According to [16], the noise level in GMM might vary in terms of the mean values and the variance of each Gaussian distribution. This way, following the approach presented in [8], it is possible to consider different values for the mean and variance by scaling using a factor expressed as a percentage. The magnitude of 1% noise closely resembles the GMM noise attributes employed in the previous study. For the remaining values, the GMM noise parameters were derived by appropriately adjusting the mean and standard deviations of the noise. For instance, to derive the GMM noise attributes for a 2% noise level, the GMM noise characteristics associated with a 1% noise level were doubled. The result is shown in Figure 9. This study proves that the method is robust under different noise levels. Particularly, for all the studied noise levels, the observed MAPE was less than 1%.

6. Conclusions

This paper introduces a new Bayesian regression approach to estimate transmission line parameters. The proposed methodology is model-free, meaning that the estimation method does not rely on the transmission line equations to estimate the parameters. Instead, the developed method is data-centric, allowing for the evaluation of parameters even with measurements from only one side. Consequently, the method does not necessitate PMUs at both ends of the transmission lines, making it more realistic for real-world applications.

Furthermore, due to the nature of the proposed method, it was possible to obtain credible intervals for the solutions, providing bounds for the estimation of each parameter. This aspect is often overlooked in solutions dealing with transmission line parameter estimation. The performance of the solution was investigated under different noise models, considering the state-of-the-art noise modeling in phasor measurement units. In particular, it was concluded that the standard case of Gaussian random noise associated with systematic errors is more challenging to estimate compared to the model that employs GMMs. However, for all the studied models, our method achieved acceptable performance, outperforming solutions from the literature under the same studied conditions.

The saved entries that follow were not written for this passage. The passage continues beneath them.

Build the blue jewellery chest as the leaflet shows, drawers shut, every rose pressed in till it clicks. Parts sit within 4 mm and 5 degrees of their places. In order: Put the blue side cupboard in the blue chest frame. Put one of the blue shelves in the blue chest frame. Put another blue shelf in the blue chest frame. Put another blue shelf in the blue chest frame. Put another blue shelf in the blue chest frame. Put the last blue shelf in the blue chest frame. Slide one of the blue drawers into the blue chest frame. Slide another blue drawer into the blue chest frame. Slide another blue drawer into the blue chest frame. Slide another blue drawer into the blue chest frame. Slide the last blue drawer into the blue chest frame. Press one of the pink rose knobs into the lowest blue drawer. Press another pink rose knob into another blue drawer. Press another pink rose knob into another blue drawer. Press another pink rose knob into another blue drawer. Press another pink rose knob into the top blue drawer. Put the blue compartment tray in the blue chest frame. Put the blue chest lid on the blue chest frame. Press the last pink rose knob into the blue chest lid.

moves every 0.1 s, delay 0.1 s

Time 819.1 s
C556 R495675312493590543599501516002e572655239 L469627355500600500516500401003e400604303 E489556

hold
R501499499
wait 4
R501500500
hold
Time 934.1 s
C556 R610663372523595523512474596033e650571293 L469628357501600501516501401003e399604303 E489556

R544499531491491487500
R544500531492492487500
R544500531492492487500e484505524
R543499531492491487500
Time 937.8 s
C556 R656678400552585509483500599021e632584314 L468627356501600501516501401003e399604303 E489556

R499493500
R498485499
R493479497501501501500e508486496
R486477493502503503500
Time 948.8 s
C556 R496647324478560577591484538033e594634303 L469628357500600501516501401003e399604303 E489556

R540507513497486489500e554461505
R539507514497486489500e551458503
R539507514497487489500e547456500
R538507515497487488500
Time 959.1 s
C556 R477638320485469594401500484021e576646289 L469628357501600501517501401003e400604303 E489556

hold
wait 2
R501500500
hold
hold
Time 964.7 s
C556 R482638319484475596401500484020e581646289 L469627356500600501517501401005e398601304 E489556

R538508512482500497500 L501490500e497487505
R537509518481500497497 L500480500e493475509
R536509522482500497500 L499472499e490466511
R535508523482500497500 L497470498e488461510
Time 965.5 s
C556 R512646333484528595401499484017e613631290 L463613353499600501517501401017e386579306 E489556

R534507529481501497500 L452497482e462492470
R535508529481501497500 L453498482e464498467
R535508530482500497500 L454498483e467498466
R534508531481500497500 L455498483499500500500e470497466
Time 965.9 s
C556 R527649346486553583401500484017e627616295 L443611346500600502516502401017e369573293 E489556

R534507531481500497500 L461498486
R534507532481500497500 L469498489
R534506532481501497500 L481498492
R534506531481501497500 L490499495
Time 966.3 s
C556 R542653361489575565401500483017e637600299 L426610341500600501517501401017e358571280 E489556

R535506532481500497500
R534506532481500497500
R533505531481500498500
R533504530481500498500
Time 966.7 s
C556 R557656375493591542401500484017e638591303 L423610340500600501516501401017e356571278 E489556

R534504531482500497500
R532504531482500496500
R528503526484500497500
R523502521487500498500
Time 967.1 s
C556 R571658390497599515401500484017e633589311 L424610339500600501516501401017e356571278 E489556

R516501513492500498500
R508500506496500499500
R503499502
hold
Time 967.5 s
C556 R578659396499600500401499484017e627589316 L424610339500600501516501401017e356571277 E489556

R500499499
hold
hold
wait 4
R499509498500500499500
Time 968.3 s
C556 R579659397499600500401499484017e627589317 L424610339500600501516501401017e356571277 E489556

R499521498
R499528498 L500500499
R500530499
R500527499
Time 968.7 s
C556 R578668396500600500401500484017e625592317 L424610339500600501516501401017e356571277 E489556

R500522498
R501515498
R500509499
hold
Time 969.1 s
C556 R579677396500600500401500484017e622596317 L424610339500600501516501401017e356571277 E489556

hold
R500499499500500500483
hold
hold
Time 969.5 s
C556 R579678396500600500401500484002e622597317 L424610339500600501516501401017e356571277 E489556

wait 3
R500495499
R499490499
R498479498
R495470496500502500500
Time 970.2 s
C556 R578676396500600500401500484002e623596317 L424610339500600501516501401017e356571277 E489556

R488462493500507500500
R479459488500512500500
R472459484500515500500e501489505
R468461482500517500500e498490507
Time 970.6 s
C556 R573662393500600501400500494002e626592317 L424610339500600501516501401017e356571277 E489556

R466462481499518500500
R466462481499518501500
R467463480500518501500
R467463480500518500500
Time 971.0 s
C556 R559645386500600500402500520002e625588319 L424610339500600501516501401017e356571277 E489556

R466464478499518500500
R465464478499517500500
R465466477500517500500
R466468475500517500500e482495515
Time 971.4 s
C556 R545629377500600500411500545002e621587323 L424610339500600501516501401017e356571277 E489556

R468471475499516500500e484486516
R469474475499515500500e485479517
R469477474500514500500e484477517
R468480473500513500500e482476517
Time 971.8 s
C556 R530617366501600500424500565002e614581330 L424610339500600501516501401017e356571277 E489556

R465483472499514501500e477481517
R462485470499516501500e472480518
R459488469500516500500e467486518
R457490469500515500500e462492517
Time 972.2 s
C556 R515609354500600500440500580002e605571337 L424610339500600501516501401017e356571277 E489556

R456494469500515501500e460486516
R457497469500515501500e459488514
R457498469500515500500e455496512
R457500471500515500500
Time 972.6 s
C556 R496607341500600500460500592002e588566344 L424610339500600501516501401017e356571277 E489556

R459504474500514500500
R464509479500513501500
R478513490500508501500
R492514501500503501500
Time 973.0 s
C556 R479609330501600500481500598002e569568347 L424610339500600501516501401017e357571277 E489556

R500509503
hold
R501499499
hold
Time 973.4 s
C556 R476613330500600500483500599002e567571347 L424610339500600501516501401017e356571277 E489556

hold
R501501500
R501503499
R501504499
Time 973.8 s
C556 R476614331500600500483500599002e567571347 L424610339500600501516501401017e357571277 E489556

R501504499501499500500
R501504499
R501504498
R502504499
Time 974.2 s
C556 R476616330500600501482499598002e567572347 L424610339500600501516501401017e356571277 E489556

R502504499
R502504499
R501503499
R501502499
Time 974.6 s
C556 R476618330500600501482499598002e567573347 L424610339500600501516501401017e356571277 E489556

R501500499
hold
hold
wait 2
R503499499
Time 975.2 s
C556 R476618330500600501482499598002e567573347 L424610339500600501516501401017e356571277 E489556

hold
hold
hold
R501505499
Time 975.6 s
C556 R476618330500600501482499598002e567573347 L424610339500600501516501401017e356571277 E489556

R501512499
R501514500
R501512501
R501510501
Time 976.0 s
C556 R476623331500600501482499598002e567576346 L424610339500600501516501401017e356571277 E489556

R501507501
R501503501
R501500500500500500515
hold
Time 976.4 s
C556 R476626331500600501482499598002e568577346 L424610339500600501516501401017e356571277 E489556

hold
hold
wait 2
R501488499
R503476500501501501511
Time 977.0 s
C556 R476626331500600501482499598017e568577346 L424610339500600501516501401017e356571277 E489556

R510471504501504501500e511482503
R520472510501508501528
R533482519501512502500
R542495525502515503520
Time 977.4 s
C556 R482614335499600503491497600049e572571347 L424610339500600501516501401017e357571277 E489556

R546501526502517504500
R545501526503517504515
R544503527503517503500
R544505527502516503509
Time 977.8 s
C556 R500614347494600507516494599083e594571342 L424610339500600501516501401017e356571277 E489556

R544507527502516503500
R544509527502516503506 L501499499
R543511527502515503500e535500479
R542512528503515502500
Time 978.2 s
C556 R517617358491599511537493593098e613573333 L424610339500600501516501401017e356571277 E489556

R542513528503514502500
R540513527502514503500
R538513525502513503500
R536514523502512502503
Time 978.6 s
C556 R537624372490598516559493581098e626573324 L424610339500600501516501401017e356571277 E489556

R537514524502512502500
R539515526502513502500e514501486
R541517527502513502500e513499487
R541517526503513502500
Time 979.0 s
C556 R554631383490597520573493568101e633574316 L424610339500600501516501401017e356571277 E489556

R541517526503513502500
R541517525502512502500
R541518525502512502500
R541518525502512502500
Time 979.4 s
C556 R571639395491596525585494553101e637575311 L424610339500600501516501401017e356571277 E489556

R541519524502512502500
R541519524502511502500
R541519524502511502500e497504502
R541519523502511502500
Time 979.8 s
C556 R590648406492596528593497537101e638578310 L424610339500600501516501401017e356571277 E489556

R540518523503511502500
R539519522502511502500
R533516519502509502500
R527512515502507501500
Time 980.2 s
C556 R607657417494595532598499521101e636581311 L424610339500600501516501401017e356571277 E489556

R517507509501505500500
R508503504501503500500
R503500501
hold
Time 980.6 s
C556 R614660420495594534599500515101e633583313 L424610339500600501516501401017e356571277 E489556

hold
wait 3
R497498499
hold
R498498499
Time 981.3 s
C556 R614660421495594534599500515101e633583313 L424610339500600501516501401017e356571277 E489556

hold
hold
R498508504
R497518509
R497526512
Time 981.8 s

Finally, our methodology was tested across systems of varying scales, including several IEEE test systems of different sizes. This testing encompassed various load conditions, numbers of samples (size of the database), and noise levels. Therefore, the proposed solution remained stable under different conditions of the power system and data models.